Based on Farzad et al.s (2008) study, this study is examining the effect of IFC on the three
components of OC respectively.
METHODOLOGY
Hypotheses
H
1
: IFC has a positive effect on affective commitment.
H
2
: IFC has a positive effect on continuance commitment.
H
3
: IFC has a positive effect on normative commitment.
Data collection and analysis
The study utilizes a selfadministered survey among nonsupervisory employees from
hotels in a Midwestern city of the United States. 300 employees will be randomly selected
from 15 heterogeneous hotels so that the sample comes from a wider range and are more
representative. Questionnaires will be distributed during staff meeting. Survey participants
will place the completed questionnaires in an envelope. The envelope will be sealed and
returned to the researcher.
The questionnaire consists of two parts. The first part asks participants to self-report
their demographics: age, gender, level of education, years of experience in the hotel industry,
and which department of the hotel the respondent comes from. The second part includes
items that measure IFC and OC, using a fivepoint Likert scale.
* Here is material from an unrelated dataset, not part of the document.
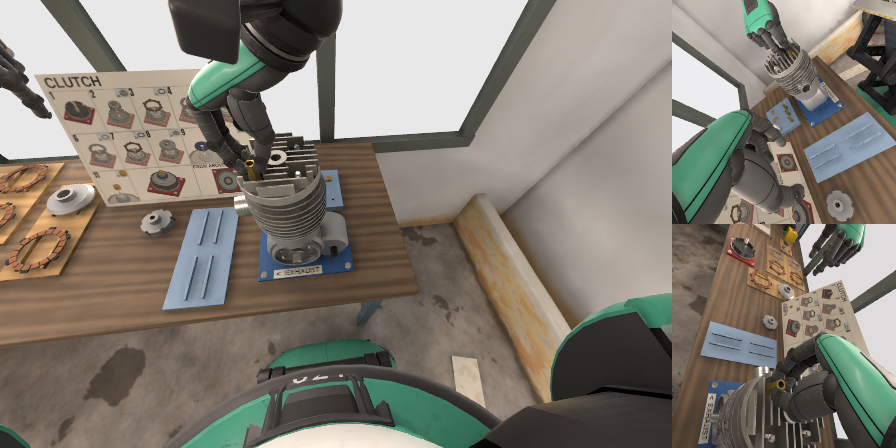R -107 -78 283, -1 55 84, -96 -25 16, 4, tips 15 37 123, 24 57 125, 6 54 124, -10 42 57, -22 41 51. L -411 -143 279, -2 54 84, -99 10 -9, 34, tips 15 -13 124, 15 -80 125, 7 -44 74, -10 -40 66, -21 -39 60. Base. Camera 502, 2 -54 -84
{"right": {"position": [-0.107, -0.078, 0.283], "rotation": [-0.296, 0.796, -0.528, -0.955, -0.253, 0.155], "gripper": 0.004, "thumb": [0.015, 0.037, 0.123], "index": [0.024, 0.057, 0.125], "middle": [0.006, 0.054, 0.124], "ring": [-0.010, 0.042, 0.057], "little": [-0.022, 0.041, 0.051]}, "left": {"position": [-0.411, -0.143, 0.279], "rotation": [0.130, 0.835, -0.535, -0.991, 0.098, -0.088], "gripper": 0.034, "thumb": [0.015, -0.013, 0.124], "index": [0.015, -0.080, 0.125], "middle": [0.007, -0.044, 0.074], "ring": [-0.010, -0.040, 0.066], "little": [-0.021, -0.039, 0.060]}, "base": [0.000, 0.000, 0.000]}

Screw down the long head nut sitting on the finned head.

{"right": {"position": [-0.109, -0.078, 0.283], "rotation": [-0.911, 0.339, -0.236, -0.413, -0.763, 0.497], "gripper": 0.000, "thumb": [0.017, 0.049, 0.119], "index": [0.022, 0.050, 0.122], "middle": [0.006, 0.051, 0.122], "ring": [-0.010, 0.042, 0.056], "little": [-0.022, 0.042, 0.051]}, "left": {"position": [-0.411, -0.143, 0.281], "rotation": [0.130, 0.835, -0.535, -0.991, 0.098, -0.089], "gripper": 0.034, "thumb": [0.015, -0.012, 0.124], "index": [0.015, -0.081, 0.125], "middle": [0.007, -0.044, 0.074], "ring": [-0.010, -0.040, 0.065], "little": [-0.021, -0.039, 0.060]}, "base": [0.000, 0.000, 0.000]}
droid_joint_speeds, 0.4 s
Tay & Tay (2007)s six items
will be used to measure IFC. Meyer & Allen (1990)s twenty-four items will be used to
measure OC. Confirmatory factor analysis will be used to validate measures. Descriptive
statistics will be gathered to describe the subjects and analysis of variance will be used to
compare departments and demographic groups. Correlation analysis will be applied to
examine relationships within the collected data. The mean score of each item and each
dimension will be collected and correlation coefficients will be computed.